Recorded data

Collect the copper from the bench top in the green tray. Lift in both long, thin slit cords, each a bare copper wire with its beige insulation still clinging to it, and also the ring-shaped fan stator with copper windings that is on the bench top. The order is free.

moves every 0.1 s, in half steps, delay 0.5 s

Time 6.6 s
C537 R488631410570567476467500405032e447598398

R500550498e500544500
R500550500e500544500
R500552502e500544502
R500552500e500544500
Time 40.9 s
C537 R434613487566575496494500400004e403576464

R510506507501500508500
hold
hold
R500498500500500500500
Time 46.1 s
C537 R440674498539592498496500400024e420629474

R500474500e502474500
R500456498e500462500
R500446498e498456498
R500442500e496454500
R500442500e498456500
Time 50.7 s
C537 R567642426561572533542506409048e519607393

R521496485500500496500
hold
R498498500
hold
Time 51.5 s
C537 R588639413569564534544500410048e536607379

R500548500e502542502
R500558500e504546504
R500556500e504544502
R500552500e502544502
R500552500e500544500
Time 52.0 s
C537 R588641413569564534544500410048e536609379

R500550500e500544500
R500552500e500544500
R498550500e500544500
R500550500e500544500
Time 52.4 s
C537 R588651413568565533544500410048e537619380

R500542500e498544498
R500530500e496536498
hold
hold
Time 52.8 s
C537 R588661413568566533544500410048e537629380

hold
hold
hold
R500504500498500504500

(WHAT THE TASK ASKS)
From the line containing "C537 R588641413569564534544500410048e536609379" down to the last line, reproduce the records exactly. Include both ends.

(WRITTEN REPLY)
C537 R588641413569564534544500410048e536609379

R500550500e500544500
R500552500e500544500
R498550500e500544500
R500550500e500544500
Time 52.4 s
C537 R588651413568565533544500410048e537619380

R500542500e498544498
R500530500e496536498
hold
hold
Time 52.8 s
C537 R588661413568566533544500410048e537629380

hold
hold
hold
R500504500498500504500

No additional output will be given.